Меняется время, меняются его герои. На смену вольным казакам и бесшабашным парубкам приходит коллежский асессор, вольность и бесшабашность которого проявляется в живом и вдохновенном ...упоении враньем! Теперь русский человек воодушевляется не предстоянием смерти в кровавой схватке, не бешенством свадебного танца, а «бешеной», спонтанной, невольно проявляющейся фантазией. Теперь русский снимает наросший на него ком ограничений не в схватке с врагом и не в вихре всеобщего действа, а в действительно придуманном (воображенном) и поэтому все-таки «действительно действительном», настоящем проживании, переживании себя кем-то, как это делает Хлестаков или Ноздрев. Под стать этим героям и «дама приятная во всех отношениях», спонтанно рождающиеся в разговоре грезы которой являются для нее ее вдохновением, ее способом развернуться, действительно оживиться.
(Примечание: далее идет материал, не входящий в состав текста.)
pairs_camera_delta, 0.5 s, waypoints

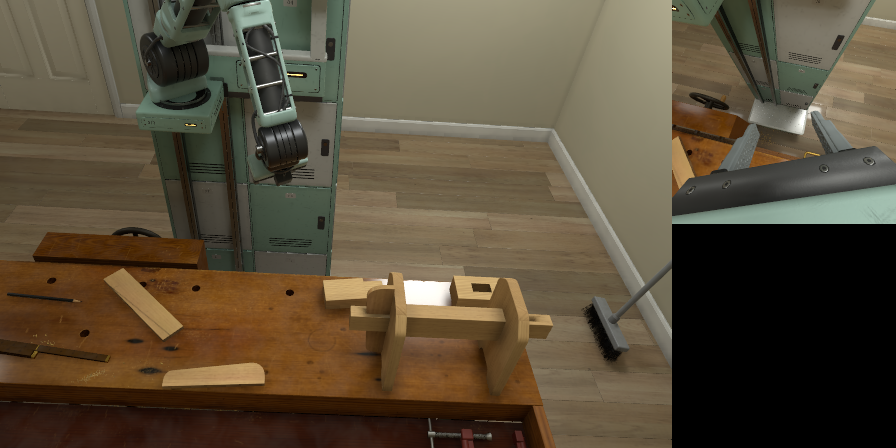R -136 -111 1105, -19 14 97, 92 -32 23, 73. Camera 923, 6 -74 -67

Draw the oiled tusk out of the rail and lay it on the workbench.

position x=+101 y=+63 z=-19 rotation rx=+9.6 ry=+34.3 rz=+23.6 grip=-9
«Одного только судьи из всех бывших в театре я боялся, – и этот судья был я сам».

Наиболее точное определение отношения Н. В. Гоголя к себе – свой собственный суд: не максимализм, а трезвость, не воображение, а реалии жизни; непонимание Н. В. другими настолько чудовищно, что полагаться ему вообще не на кого. В этом смысле «Ревизор» стал пробным камнем, решающей проверкой современников на возможность восприятия. Успех «Ревизора» был колоссальным, публика вовсю веселилась. Однако Н. В. видел, что его соотечественники не могут не забываться в смехе, но при этом совершенно не понимают, почему они смеются. Не понимают и стравливают невольность живого смеха в раздражение, злорадство, желчь. Они смеются и наполняются жизнью, узнав себя в другом, но убегают от этого живого смеха в проекцию: высмеивание и осуждение другого.

Позже Гоголь внесет в пьесу – «Над кем смеетесь? над собой смеетесь».

«Не то дурно, что нам показывают в дурном дурное и видишь, что оно дурно во всех отношениях; но то дурно, если нам так его выставляют, что не знаешь, злое ли оно или нет; то дурно, когда делают привлекательным для зрителя злое...

То дурно, что в добре не видишь добра.

...чтобы хорошее выставлено было с силой магической, увлекающей не только человека хорошего, но даже и дурного...»

Одна из основных идей Н. В. Гоголя, пропущенная отечественным литературоведением, – требование писателя к своим произведениям, а именно: они (произведения) должны  невольно и даже против воли увлекать всякого человека, даже «почти мёртвую старушку», в направлении хорошего, светлого, в направлении полноты жизни. Чтение прозы или восприятие пьесы должны менять человека, как, по словам очевидцев, все-таки смягчило оно В. Г. Белинского, вопреки всем его вольным устремлениям, пусть и перед самой смертью.

«Ну, а что, если это наш же душевный город и сидит он у всякого из нас?

Те вещи, которые нам даны с тем, чтобы помнить их вечно, не должны быть старыми: их нужно принимать как новость, как бы в первый раз только их слышим».

Жизнь и смерть не стареют, но стареют и изнашиваются наши представления о них, вот их-то и стремится изменить Н. В. Гоголь и своей жизнью, и своей смертью. «Вий» не убедил ни Белинского, ни Шевырева в том, что восприятие человеком им же самим порожденных чудовищ – ужасающе и может быть даже смертельно; опыт Гоголя показался им не слишком удавшейся литературной фантазией.

«Что ни говори, но страшен тот ревизор, который ждет нас у дверей гроба. Ревизор этот – наша проснувшаяся совесть, которая заставит нас вдруг и разом взглянуть во все глаза на самих себя... Вдруг откроется перед тобою, в тебе же, такое страшилище, что от ужаса подымется волос».

«Возвратим смеху его настоящее значенье!

...все отыщешь в себе, если только опустишься в свою душу не с Хлестаковым, но с настоящим и неподкупным ревизором.

...но честный чиновник великого божьего государства».

Всё отыщешь в себе – вспоминается «вселенная во мне» Блока; в русской культуре искать где-то ничего не надо – всё уже есть в тебе, есть в тебе не формально, то есть по форме, как уверяет нас западный трансцендентализм, а по-русски – актуально, фактично. По Булгаковски железобетонно.